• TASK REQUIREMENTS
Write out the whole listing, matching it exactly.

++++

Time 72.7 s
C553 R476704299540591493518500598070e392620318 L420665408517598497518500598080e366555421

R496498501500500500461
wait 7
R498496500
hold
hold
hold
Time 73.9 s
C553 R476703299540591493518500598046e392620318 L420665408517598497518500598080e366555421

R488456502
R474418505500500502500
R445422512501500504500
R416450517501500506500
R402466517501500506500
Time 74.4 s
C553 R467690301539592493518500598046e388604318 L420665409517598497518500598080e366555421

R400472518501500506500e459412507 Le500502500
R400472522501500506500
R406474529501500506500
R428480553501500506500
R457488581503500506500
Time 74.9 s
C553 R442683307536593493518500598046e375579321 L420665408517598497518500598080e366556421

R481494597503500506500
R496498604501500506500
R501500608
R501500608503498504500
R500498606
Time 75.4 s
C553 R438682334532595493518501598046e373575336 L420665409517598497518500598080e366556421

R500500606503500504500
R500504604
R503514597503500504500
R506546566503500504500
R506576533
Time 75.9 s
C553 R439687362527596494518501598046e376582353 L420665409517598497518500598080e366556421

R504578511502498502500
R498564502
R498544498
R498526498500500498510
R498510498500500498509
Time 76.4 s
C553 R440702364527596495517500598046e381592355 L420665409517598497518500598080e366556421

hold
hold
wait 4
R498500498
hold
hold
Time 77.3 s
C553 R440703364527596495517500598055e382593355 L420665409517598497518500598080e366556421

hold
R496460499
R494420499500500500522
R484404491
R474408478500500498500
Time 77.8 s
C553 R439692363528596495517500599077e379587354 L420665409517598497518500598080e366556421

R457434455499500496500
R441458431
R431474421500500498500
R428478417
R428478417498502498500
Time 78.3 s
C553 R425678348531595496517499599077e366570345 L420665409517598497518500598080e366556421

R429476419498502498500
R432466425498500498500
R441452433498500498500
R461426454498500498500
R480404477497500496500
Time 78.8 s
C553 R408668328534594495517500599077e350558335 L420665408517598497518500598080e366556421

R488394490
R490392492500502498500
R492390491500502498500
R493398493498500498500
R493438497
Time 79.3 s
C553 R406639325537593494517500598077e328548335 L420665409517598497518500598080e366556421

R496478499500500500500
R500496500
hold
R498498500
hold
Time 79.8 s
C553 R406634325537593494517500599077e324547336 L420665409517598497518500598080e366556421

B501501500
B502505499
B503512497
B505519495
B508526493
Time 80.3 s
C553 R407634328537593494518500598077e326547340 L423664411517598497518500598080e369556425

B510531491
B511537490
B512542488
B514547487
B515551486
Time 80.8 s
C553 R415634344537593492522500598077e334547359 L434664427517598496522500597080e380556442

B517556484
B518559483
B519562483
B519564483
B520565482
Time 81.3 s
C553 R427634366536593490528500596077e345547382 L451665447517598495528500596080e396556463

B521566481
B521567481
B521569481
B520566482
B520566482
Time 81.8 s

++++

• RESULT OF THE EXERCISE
Time 72.7 s
C553 R476704299540591493518500598070e392620318 L420665408517598497518500598080e366555421

R496498501500500500461
wait 7
R498496500
hold
hold
hold
Time 73.9 s
C553 R476703299540591493518500598046e392620318 L420665408517598497518500598080e366555421

R488456502
R474418505500500502500
R445422512501500504500
R416450517501500506500
R402466517501500506500
Time 74.4 s
C553 R467690301539592493518500598046e388604318 L420665409517598497518500598080e366555421

R400472518501500506500e459412507 Le500502500
R400472522501500506500
R406474529501500506500
R428480553501500506500
R457488581503500506500
Time 74.9 s
C553 R442683307536593493518500598046e375579321 L420665408517598497518500598080e366556421

R481494597503500506500
R496498604501500506500
R501500608
R501500608503498504500
R500498606
Time 75.4 s
C553 R438682334532595493518501598046e373575336 L420665409517598497518500598080e366556421

R500500606503500504500
R500504604
R503514597503500504500
R506546566503500504500
R506576533
Time 75.9 s
C553 R439687362527596494518501598046e376582353 L420665409517598497518500598080e366556421

R504578511502498502500
R498564502
R498544498
R498526498500500498510
R498510498500500498509
Time 76.4 s
C553 R440702364527596495517500598046e381592355 L420665409517598497518500598080e366556421

hold
hold
wait 4
R498500498
hold
hold
Time 77.3 s
C553 R440703364527596495517500598055e382593355 L420665409517598497518500598080e366556421

hold
R496460499
R494420499500500500522
R484404491
R474408478500500498500
Time 77.8 s
C553 R439692363528596495517500599077e379587354 L420665409517598497518500598080e366556421

R457434455499500496500
R441458431
R431474421500500498500
R428478417
R428478417498502498500
Time 78.3 s
C553 R425678348531595496517499599077e366570345 L420665409517598497518500598080e366556421

R429476419498502498500
R432466425498500498500
R441452433498500498500
R461426454498500498500
R480404477497500496500
Time 78.8 s
C553 R408668328534594495517500599077e350558335 L420665408517598497518500598080e366556421

R488394490
R490392492500502498500
R492390491500502498500
R493398493498500498500
R493438497
Time 79.3 s
C553 R406639325537593494517500598077e328548335 L420665409517598497518500598080e366556421

R496478499500500500500
R500496500
hold
R498498500
hold
Time 79.8 s
C553 R406634325537593494517500599077e324547336 L420665409517598497518500598080e366556421

B501501500
B502505499
B503512497
B505519495
B508526493
Time 80.3 s
C553 R407634328537593494518500598077e326547340 L423664411517598497518500598080e369556425

B510531491
B511537490
B512542488
B514547487
B515551486
Time 80.8 s
C553 R415634344537593492522500598077e334547359 L434664427517598496522500597080e380556442

B517556484
B518559483
B519562483
B519564483
B520565482
Time 81.3 s
C553 R427634366536593490528500596077e345547382 L451665447517598495528500596080e396556463

B521566481
B521567481
B521569481
B520566482
B520566482
Time 81.8 s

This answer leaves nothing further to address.